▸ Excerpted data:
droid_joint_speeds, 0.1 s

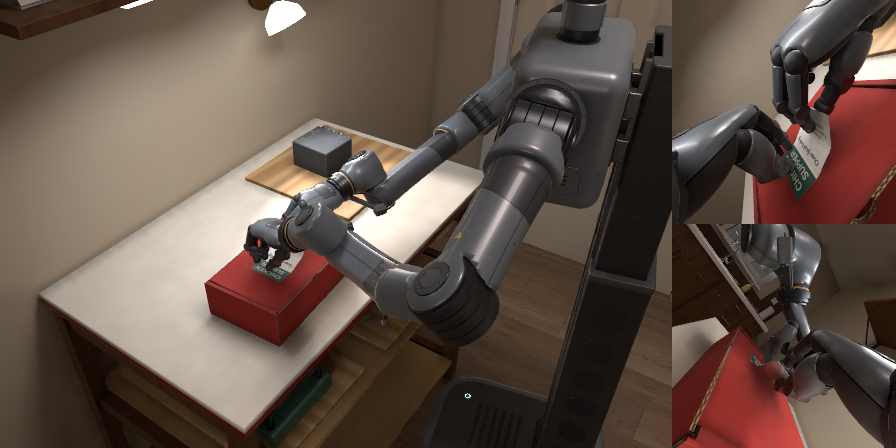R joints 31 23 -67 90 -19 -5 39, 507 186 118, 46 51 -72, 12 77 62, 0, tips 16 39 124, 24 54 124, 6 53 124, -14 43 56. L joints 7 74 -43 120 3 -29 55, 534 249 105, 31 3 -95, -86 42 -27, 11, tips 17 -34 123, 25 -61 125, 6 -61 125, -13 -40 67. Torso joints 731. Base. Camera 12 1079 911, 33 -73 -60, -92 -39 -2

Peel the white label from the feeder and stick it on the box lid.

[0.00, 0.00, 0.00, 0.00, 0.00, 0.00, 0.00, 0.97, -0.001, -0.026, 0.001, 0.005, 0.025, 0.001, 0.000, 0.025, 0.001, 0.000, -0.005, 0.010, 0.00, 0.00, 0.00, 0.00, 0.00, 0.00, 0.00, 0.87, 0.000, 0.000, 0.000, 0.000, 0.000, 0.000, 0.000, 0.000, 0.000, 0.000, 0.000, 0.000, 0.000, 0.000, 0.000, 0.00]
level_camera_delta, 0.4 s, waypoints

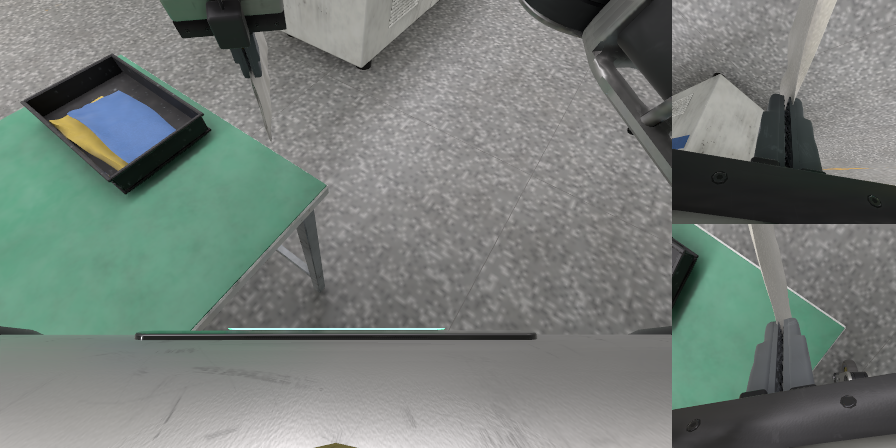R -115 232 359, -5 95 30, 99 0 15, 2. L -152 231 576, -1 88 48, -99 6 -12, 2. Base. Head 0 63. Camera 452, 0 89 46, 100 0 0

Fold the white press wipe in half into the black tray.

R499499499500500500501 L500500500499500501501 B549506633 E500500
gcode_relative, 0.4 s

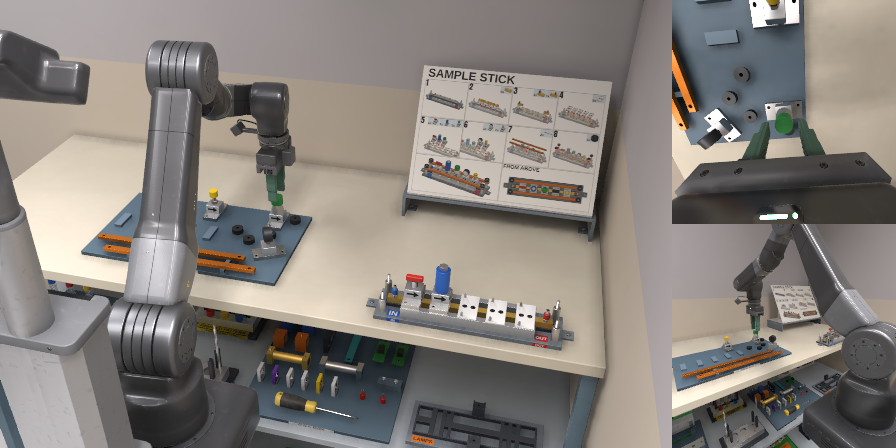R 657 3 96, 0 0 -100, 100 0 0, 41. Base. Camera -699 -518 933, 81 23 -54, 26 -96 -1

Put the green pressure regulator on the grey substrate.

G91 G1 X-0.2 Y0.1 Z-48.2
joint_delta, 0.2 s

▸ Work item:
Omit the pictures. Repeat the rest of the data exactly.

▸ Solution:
droid_joint_speeds, 0.1 s

R joints 31 23 -67 90 -19 -5 39, 507 186 118, 46 51 -72, 12 77 62, 0, tips 16 39 124, 24 54 124, 6 53 124, -14 43 56. L joints 7 74 -43 120 3 -29 55, 534 249 105, 31 3 -95, -86 42 -27, 11, tips 17 -34 123, 25 -61 125, 6 -61 125, -13 -40 67. Torso joints 731. Base. Camera 12 1079 911, 33 -73 -60, -92 -39 -2

Peel the white label from the feeder and stick it on the box lid.

[0.00, 0.00, 0.00, 0.00, 0.00, 0.00, 0.00, 0.97, -0.001, -0.026, 0.001, 0.005, 0.025, 0.001, 0.000, 0.025, 0.001, 0.000, -0.005, 0.010, 0.00, 0.00, 0.00, 0.00, 0.00, 0.00, 0.00, 0.87, 0.000, 0.000, 0.000, 0.000, 0.000, 0.000, 0.000, 0.000, 0.000, 0.000, 0.000, 0.000, 0.000, 0.000, 0.000, 0.00]
level_camera_delta, 0.4 s, waypoints

R -115 232 359, -5 95 30, 99 0 15, 2. L -152 231 576, -1 88 48, -99 6 -12, 2. Base. Head 0 63. Camera 452, 0 89 46, 100 0 0

Fold the white press wipe in half into the black tray.

R499499499500500500501 L500500500499500501501 B549506633 E500500
gcode_relative, 0.4 s

R 657 3 96, 0 0 -100, 100 0 0, 41. Base. Camera -699 -518 933, 81 23 -54, 26 -96 -1

Put the green pressure regulator on the grey substrate.

G91 G1 X-0.2 Y0.1 Z-48.2
joint_delta, 0.2 s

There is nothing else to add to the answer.